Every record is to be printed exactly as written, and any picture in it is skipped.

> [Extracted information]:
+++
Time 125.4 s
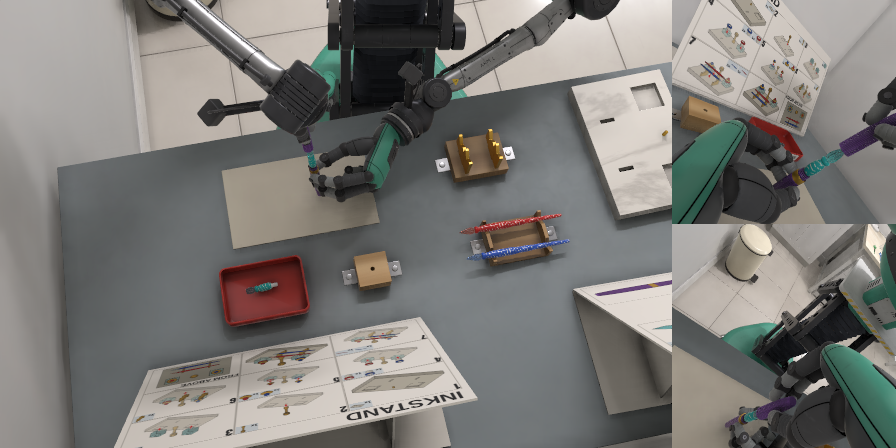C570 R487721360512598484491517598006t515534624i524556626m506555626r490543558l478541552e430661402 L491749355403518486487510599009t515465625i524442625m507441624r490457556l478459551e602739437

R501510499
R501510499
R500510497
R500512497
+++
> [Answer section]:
Time 125.4 s
C570 R487721360512598484491517598006t515534624i524556626m506555626r490543558l478541552e430661402 L491749355403518486487510599009t515465625i524442625m507441624r490457556l478459551e602739437

R501510499
R501510499
R500510497
R500512497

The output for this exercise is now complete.